Seen from the previous section, the cryptographic library can basically perform the following functions: Symmetric algorithm, Asymmetric algorithm, Hash algorithm, MAC (Message Authentication Code), HMAC (Hash-based Message Authentication Code), CMAC (Cipher-based Message Authentication Code), key Derive,

SSL, TLS, PGP, cryptographic key management, certificate, random number, ASN.1, pem, BASE64 and PKCS (The Public-Key Cryptography Standards).

According to elaboration above and based on the following reasons, the establishing of the description model can be successful (accurately describe the algorithm protocols in the cryptographic library), and is extensible (the newly-added and varied cryptographic library functions can answer by modifying the model):

・ The cryptology only accomplishes limited capability. No matter how many algorithms or protocols there are, their functions are limited to only five targets.

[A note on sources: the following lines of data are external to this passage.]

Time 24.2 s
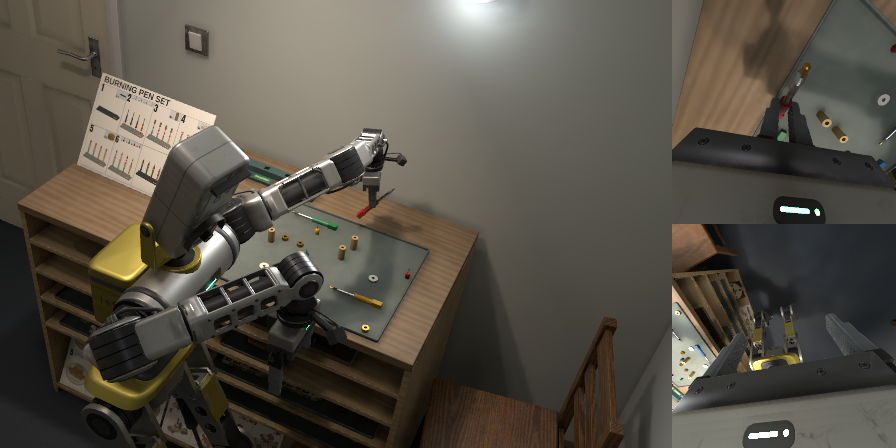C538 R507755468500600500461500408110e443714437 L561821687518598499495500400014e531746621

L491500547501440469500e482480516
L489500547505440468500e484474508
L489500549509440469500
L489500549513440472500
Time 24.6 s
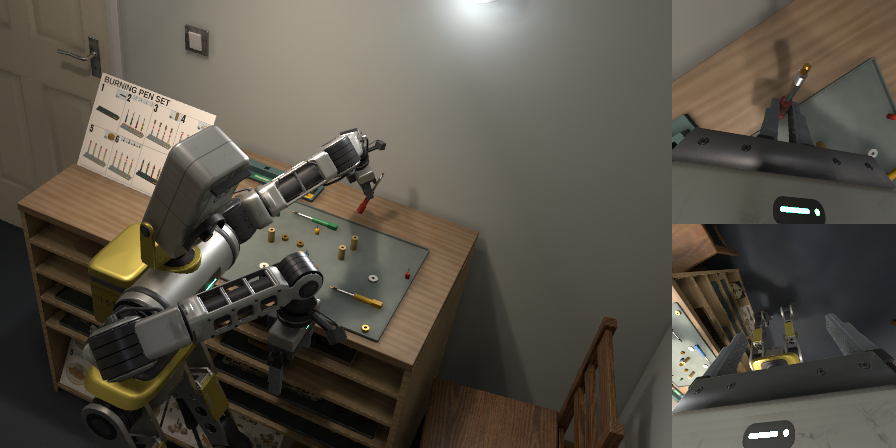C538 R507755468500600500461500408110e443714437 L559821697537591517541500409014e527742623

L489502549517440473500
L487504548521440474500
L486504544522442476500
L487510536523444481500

・ The cryptographic algorithm is only classified into limited types. From a perspective focusing only on the algorithm characteristic, the cryptographic algorithm just falls into three types, namely, symmetric algorithm, asymmetric algorithm and Hash algorithm, all of which share some mutual characteristics.

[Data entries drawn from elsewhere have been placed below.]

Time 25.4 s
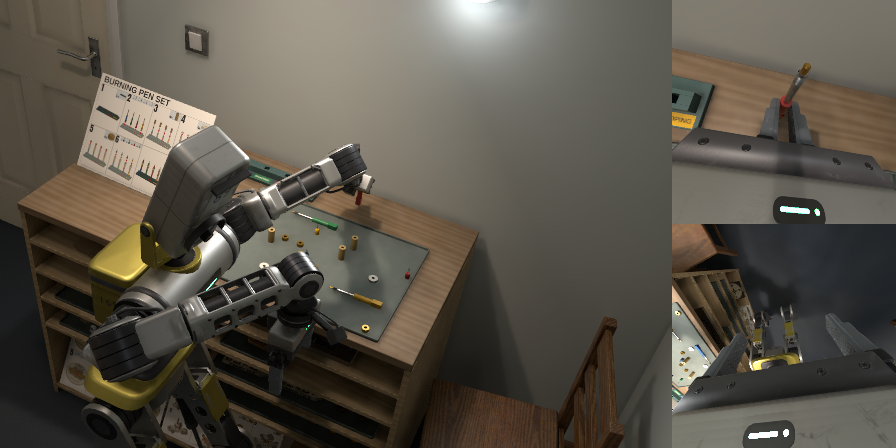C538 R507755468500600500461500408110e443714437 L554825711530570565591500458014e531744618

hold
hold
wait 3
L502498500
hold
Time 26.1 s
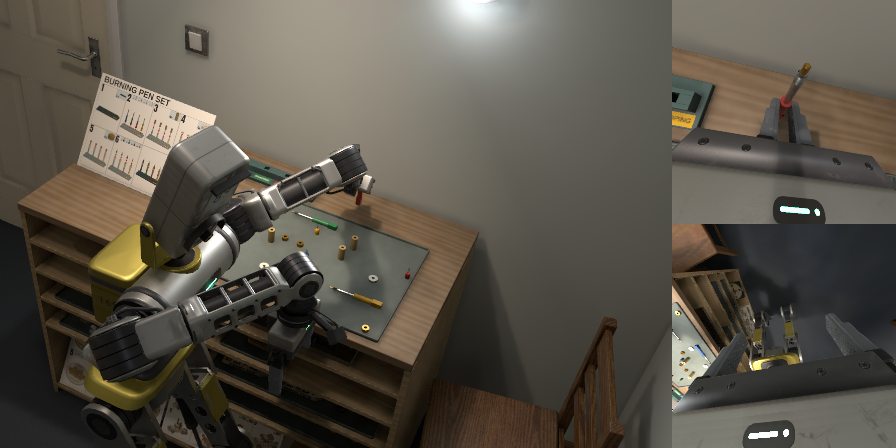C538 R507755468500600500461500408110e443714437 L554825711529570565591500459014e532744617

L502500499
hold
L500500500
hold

・ The library can’t realize too many cryptographic algorithms. It is about thirty types according to rough statistics from last section. Under this circumstance, it is more reliable and appropriate to establish a model.

・ There aren’t too many common protocols realized in library. Generally, they are SSL/TLS, PGP, S/MIME.

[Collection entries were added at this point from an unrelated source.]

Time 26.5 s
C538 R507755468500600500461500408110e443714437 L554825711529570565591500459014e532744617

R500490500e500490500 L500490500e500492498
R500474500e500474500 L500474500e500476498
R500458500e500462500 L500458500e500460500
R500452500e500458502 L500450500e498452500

Layering the knowledge of cryptography will contribute to a clear grasp of the hierarchical architecture to which cryptography knowledge belongs. From the functional statistics of different libraries, it can be concluded that the realized function by cryptographic library could be summarized into three layers. The first layer is the support layer, such as ASN.1 encoding, PEM format, X509 certificate, large number calculation, random number generator, etc. The function of this layer supports the cryptographic algorithms or the realization of the protocols. The second layer is cryptographic algorithms layer, which includes various algorithms. The third layer is the protocols layer, which is to complete various more specific tasks like SSL, TLS and so on based on a cryptographic algorithm, not including some simple protocols such as key exchange and the signature protocols.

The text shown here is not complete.